While the commercial utility of the institution cannot be understated, it serves an important — perhaps a more important even — role as the center of society. As the place to see and be seen, one sees the arbiters of fashion and trends carefully lurking around the self checkout lanes, checking people out. It is truly a place for every age. From the children stuffed five to a cart being pushed around by consummate professionals in the field of tanning, to the hormonal teenage males in their pickup trucks desperately clinging on to any shred of female affection sent their way, and the adults in their slightly better pickup trucks, Wal-mart contains representation from every race, creed, color, national origin, and societal level that the average product of our fine educational programs could imagine. To further enhance the socialization, one must intermingle with all these groups at a snail’s pace. This is the simple by-product of the legions of ambling socialites who must exert all concentration and effort on merely clearing the sides of the aisles without beaching themselves. Their single minded pursuit of inefficient locomotion is adequately offset by the depth and breadth of their conversations — which are conveniently related at volume levels that are amicable to the prospect of idle eavesdropping. The conversations cover the range of happenings at both Tunstall AND Dan River. The Wal-mart elite certainly understands the importance of being true to one’s school, even if it has not been one’s school for the better part of three decades. Without exception, these conversations are exceptionally interesting and relevant to the affairs of a grown citizen. Whether it is the smell of deer urine being used in a last ditch effort to woo the opposite sex in the fall or the feeling of the pursuit of someplace that is open after 8p.m., Wal-mart exudes the ephemeral nostalgia of a better era. Once one has experienced the Wal-mart scene in all of its infinitesimal1 glory, one cannot be satiated by lesser means.

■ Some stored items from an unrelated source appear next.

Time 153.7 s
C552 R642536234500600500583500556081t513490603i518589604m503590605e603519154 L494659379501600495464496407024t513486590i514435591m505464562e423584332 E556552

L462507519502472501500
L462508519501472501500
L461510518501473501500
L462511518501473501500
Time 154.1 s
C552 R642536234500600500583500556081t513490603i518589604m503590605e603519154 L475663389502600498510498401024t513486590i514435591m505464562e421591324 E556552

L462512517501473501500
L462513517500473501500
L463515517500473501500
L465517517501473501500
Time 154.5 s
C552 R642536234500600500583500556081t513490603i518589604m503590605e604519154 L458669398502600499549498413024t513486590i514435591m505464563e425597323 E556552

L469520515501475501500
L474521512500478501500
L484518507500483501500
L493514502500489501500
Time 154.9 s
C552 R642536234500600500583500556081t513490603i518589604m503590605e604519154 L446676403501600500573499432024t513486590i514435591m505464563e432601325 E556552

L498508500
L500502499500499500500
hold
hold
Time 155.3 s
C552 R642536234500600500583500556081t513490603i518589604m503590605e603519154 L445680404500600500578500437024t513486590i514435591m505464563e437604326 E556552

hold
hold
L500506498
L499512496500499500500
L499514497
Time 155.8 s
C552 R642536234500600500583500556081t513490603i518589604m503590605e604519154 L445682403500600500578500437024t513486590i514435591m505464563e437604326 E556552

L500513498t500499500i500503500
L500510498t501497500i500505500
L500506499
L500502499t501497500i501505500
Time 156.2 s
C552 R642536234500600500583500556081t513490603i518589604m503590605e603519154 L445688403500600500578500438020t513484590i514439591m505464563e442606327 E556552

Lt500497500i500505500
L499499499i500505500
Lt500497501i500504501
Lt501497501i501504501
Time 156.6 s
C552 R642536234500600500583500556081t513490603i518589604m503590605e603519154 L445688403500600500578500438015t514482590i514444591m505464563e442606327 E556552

One cannot underestimate the importance of this integral institution to this community or many others. It exists in a manner that enriches and extends the opportunities present in this delightful slice of society. It protects and shelters the surrounding citizens from unwanted experiences in the broadening of culture and knowledge. It insulates the people from the higher quality of other retailers. It ensures the status quo. It creates such a level of comfort, that referencing such a place without a well-positioned definite article elicits cries of blasphemy and heresy. The Wal-mart is the natural progression2 of this nation.s retail organizations. Wal-mart has the buying power to stock more useless stuff cheaper. The only way Wal-mart could become better is if it offered an in house payday loan office! In one-thousand years, after the moral and societal depravities that we hypocritically denounce cause the collapse of this golden era, anthropologists (and other tweed clad, effete, out-of-touch, elitist, liberal, intellectual types) will look back on the machinations of corporations like Wal-mart and finally understand it for the good that it was.